Take a moment. Think through various personal relationships. Identify a person or people who you have a hard time saying no to, even when it’s bad for you to say yes. Ask yourself what makes it difficult to say no to this person. Is it a fear of letting them down? Are you afraid that if you say “no,” they will like you less? Do you worry they won’t invite you the next time? Is it something else entirely?
Always saying yes for these reasons is damaging in at least two ways:
- When you say yes because of fear or anxiety about losing the friendship, you are compromising yourself. The more damage we do to our sense of self, the more likely we are to continue in cycles of unhealthy friendship based on a false sense of obligation.
- When you say yes indiscriminately because of FOMO, you will overextend, and end up regularly bailing. This hurts friendships across the board. You become that unreliable friend who’s “Yes” is actually “Maybe.”
I’m guessing that you don’t want either of those outcomes for yourself. And even if you already recognize those things in your life, it’s never too late to strengthen your sense of self, and to become a reliable friend with healthy boundaries.
When you are struggling to say no, remind yourself of the following:
- Your time is yours and no one else’s.
- You have personal goals and priorities, and if what is being asked of you does not align, you get to say no.
- "Maybe’s" are wishy-washy – people would rather know up front than be left in limbo.
- If you’re unsure, you can delay a response, but only temporarily. Always give a firm yes or no.
- You can explain why you are declining, but you are not obligated to do so.

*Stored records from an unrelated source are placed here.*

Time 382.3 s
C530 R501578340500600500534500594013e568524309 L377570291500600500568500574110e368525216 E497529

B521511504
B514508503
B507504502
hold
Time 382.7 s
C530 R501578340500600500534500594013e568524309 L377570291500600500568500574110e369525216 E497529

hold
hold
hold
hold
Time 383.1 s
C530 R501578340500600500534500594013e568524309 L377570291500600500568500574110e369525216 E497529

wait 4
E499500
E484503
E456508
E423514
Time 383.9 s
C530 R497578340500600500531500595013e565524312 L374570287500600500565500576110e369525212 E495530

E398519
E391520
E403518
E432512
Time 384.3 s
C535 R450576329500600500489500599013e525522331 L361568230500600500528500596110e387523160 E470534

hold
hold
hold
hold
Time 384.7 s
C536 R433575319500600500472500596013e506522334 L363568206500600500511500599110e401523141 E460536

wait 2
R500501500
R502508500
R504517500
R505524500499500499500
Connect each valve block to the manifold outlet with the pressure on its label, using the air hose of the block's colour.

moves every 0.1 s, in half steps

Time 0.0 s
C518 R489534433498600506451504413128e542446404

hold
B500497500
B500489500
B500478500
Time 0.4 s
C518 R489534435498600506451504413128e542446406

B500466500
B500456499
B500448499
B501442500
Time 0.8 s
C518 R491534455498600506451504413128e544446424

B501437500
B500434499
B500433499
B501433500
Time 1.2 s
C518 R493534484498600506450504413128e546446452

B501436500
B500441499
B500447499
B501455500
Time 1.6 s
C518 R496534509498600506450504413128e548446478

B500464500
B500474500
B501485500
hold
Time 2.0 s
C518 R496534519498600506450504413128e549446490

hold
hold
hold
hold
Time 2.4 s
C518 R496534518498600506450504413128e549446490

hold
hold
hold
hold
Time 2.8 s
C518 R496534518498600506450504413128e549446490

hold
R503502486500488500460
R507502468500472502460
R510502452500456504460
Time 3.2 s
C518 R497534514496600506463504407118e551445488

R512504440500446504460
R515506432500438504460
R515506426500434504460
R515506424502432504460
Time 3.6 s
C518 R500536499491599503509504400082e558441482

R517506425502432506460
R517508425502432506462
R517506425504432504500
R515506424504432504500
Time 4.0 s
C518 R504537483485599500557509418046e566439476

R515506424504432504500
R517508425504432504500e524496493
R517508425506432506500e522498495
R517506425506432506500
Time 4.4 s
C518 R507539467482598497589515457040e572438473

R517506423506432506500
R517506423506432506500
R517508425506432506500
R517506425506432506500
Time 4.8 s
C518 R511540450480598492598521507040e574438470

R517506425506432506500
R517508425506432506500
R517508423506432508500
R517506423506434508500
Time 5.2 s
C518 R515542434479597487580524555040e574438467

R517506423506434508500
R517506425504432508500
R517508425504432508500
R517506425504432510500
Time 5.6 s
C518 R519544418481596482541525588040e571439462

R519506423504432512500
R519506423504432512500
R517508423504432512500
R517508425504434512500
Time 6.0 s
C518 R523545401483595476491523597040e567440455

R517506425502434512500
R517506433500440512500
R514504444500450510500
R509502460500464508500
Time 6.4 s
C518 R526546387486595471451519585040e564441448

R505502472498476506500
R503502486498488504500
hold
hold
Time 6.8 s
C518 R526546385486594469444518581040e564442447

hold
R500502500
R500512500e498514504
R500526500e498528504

- If a friendship can’t survive a declined invitation, it may not have been a healthy friendship.
- When you say “no” to something that doesn’t align with your wants and needs, it frees up time for you to say “yes” to things that enrich your life.
- The more you practice this skill assertively, the easier it gets. People respect clear boundaries. They are fundamental to healthy relationships.
Do you have a hard time saying NO to friends and family, even when it's in your own best interest to decline? Meeting with a counselor is a great place to start developing this and other assertive communication skills.
Kathleen is a mental health professional in St. Louis, MO. She specializes in the treatment of depression and anxiety in adults, college students, and high school students. You can contact her office by phone: 314-499-2994, or email: kathleen@newleafstl.com.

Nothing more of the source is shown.